In a sense I can see a parallel in the tuning of parameters of an equation. The equation is altered during its lifetime … and I suppose “birth” is when further parameters are added to create a new equation based on the old.
So, what would evolutionary theory development equate to? I suppose the elimination of old equations which do not fit (are not fit for purpose) is evolutionary, but all equations have parameters changed in order to fit new data.
However, there is the fundamental problem that given a model with N adjustable parameters whose affect is orthogonal (acts independently) then it can be made to fit N data points.
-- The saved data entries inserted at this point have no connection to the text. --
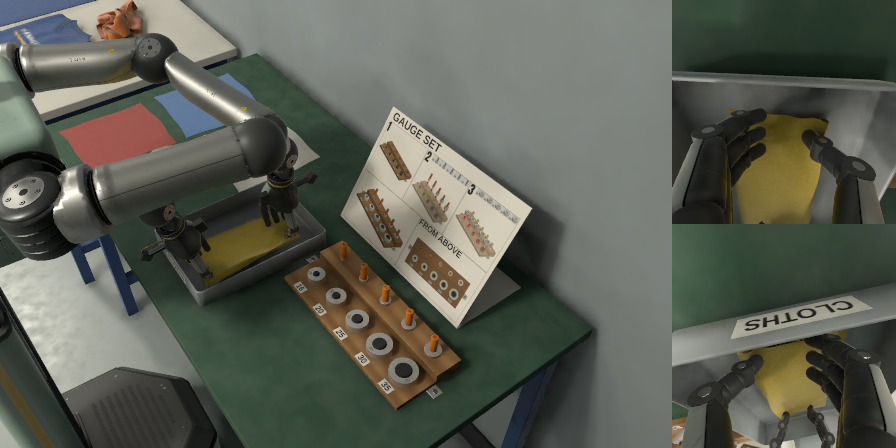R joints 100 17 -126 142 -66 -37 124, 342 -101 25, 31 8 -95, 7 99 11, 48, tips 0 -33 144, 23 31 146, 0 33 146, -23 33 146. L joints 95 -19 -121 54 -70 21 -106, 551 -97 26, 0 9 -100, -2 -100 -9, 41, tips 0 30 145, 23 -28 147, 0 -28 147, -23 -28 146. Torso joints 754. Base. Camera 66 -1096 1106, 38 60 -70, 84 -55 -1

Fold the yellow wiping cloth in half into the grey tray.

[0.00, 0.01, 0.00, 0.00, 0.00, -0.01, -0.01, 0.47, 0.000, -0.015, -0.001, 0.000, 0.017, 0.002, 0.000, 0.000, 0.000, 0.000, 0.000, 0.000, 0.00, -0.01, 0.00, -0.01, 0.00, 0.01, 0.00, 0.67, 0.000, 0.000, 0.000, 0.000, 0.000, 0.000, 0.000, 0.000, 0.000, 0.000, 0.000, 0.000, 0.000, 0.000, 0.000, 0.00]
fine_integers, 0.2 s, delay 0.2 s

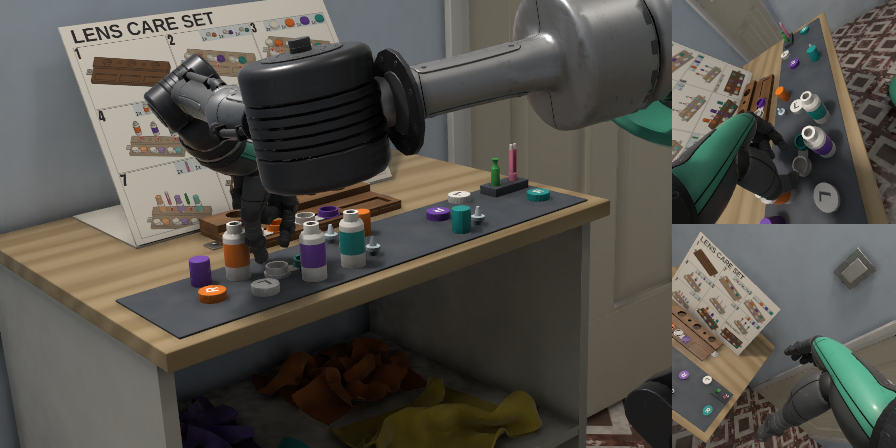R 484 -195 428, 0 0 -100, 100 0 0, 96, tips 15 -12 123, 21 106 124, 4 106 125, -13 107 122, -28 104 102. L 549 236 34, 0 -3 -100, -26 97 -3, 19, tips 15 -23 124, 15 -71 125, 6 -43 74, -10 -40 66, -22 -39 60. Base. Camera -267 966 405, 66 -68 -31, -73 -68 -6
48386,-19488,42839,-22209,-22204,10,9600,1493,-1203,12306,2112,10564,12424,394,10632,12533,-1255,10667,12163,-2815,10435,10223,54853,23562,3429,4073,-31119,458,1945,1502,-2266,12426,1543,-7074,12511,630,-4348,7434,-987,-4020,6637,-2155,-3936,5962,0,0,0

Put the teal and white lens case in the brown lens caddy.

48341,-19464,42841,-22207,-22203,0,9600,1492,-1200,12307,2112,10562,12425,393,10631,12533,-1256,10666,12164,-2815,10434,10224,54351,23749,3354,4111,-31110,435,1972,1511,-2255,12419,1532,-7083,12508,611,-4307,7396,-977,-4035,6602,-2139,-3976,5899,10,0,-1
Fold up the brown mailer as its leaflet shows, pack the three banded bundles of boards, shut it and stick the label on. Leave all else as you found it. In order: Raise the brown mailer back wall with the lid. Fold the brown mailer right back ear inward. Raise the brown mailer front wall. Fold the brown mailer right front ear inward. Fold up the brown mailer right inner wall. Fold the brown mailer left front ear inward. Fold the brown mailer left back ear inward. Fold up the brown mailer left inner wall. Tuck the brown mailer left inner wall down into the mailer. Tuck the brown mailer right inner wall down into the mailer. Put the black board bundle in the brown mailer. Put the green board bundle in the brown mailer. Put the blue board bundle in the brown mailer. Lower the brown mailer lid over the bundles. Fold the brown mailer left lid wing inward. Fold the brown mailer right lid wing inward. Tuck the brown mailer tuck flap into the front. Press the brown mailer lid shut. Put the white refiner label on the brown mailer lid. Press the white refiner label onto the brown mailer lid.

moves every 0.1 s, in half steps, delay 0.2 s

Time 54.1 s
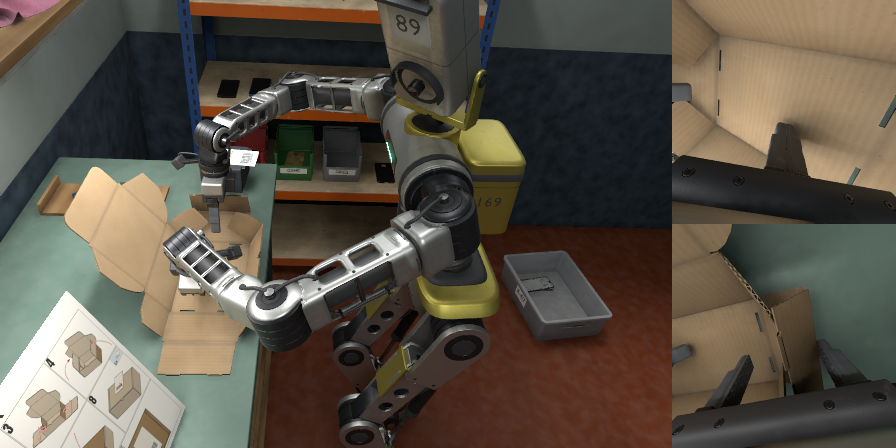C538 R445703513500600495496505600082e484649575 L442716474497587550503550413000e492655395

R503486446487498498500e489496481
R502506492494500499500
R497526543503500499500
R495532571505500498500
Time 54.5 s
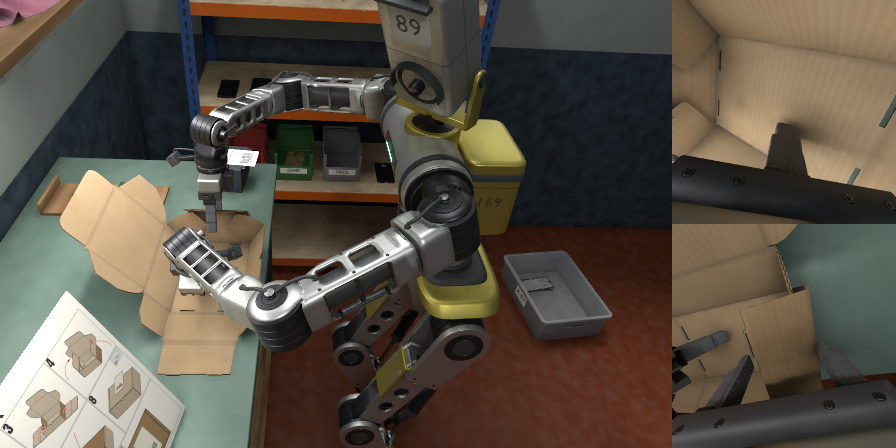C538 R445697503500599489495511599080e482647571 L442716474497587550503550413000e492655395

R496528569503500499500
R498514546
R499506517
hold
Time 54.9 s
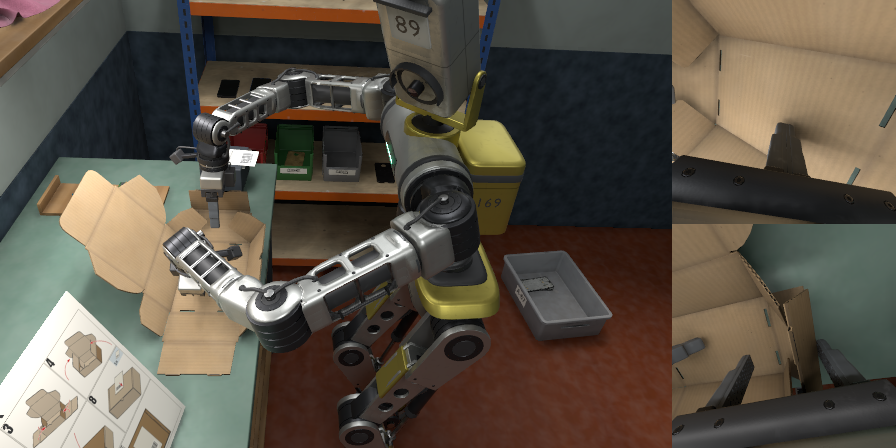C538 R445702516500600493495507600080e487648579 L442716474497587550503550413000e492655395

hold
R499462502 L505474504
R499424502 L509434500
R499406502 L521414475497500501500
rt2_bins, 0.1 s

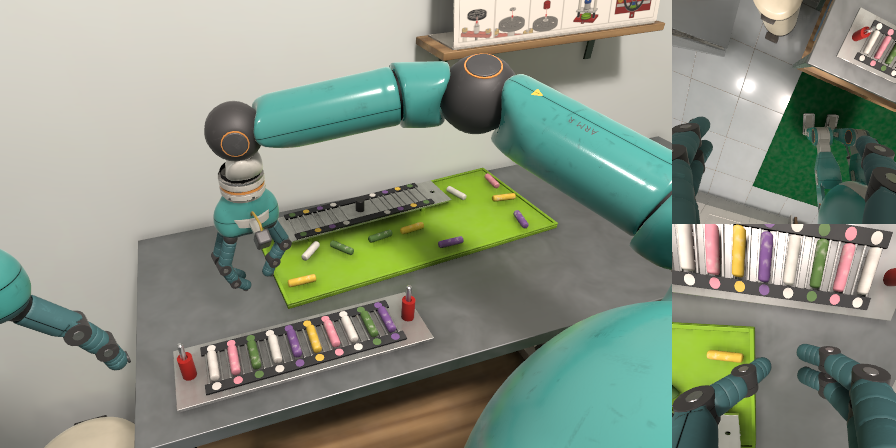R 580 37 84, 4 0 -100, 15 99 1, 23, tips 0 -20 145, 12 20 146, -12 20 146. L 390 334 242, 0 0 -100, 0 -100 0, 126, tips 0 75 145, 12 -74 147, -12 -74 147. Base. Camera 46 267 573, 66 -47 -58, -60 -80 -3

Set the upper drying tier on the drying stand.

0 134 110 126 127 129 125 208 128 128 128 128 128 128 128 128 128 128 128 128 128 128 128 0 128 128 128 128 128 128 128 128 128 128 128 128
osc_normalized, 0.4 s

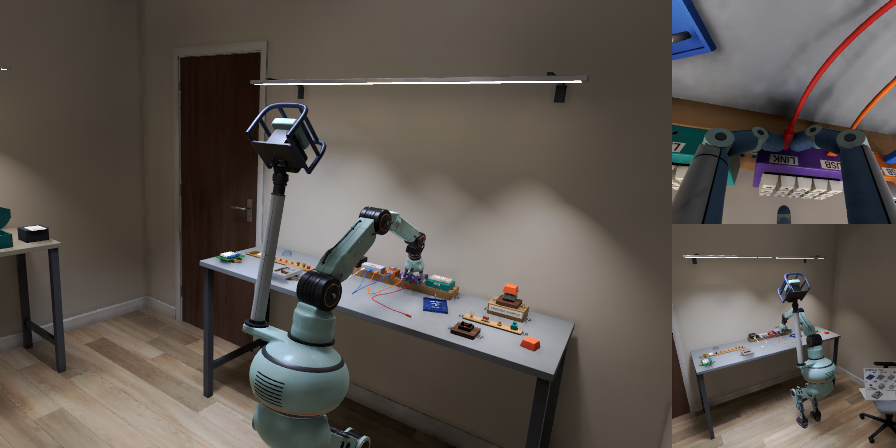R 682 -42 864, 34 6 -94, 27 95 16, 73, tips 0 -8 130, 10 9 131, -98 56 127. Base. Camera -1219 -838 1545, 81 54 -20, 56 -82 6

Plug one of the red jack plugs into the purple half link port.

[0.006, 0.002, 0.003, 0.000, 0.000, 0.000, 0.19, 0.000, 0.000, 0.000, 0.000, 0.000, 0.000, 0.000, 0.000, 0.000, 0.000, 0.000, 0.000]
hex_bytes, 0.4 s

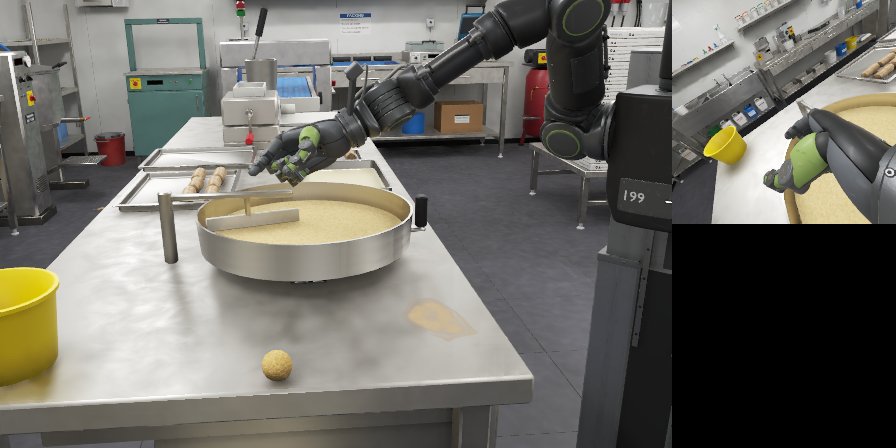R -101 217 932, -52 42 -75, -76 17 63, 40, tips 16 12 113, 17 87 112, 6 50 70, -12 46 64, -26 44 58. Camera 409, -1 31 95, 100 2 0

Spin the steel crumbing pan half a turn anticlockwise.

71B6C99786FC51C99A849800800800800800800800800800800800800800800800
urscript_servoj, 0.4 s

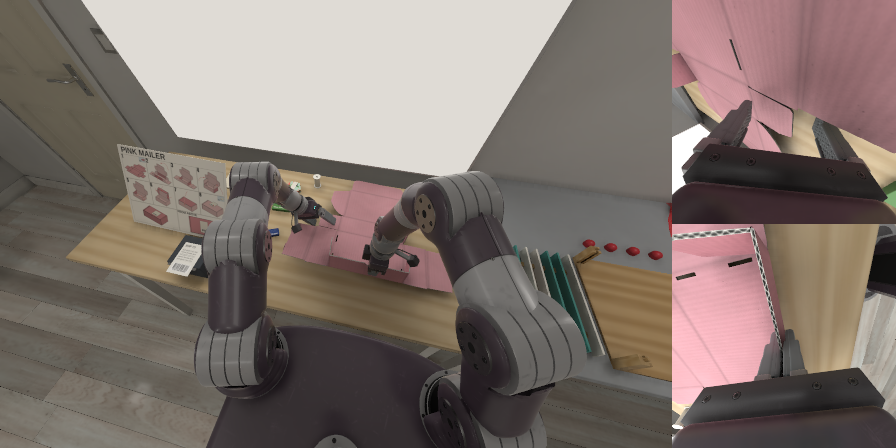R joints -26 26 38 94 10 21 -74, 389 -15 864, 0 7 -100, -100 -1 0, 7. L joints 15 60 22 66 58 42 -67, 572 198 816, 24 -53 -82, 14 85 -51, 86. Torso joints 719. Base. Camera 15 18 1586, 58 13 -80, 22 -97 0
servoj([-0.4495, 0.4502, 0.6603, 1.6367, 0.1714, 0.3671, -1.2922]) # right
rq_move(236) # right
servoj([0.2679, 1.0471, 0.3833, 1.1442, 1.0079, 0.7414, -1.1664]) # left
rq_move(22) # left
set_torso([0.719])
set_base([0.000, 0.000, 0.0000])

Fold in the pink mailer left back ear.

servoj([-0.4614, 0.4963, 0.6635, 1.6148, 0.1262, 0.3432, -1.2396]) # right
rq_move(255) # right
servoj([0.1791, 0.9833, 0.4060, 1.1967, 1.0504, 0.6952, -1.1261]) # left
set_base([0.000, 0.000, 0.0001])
Or to put it more generally, the more complex the equation (the more adjustable parameters in the equation) and the less data points it has to fit, the easier it becomes to shoe horn any old equation to fit the data.
Latimer was talking about an experiment. An experiment is a means whereby a model is tested. In chemistry, that model is how chemicals react, in physics it might be how bodies behave and in climate … it is how the climate behaves. Unfortunately, experiments often don’t test what we expect. E.g. the exact order in which chemical are added may effect the outcome. So, in ideal conditions the experiment is repeated many times (or at least with a control). Each of these experiments create an added data point by which the model (or hypothesis) can be tested.
But when we come to climate, the time it takes for “climate” to change is of the order of a decade. So, in effect we only have one addition “test” point each decade. And given that half decent records for world climate started in 1850 and it was a long time after they were more than half decent, there are at most 16 data points (one for each decade) and if we were being strict perhaps far less.
Now in the reply to Latimer I made up a “rule of thumb” which was that you needed need n+1 data points to distinguish between n different hypothesis or models. For the moment I won’t worry whether its n+1 or n, but afterwards I suggested that a better model would be to say that each new test removes a proportion of the models. E.g. if the test is whether the model predicted the sign of global temperature. Given an infinite set of independent academics producing climate models, we would expect half their models to be removed for the first decade, half the next, half the next, so that after a century there would be only 1 in 1024 models still being considered.
Obviously in real life (as in evolution) when old models are removed, so those still in contention may be adapted (by the infinite monkeys in academia) so that the pool of models available for consideration remains fairly static.
In a “hard” subject like physics or chemistry, where it is relatively easy to conduct tests to verify models, it is relatively easy and quick to weed out models, so they tend to be “data rich” and “model poor”. In other words, whilst the process of developing theories can be entirely random, this data rich environment rapidly weeds out models leading to an environment with a few well tested theories.
But in climate “science”, the academics are in a data poor environment waiting as much as a decade for each new data point. And … as academia seemed to be judged on the papers they produce, we end up with hundreds of papers speculating on different models and theories and possible explanations of the climate. So, this subject is “model rich” and “data poor”.
Learning Curve
Now this is the point I really wanted to examine. How does this concept fit into the learning curve. Before pulling out the equation, I’ll just say what I understand the learning curve to relate to.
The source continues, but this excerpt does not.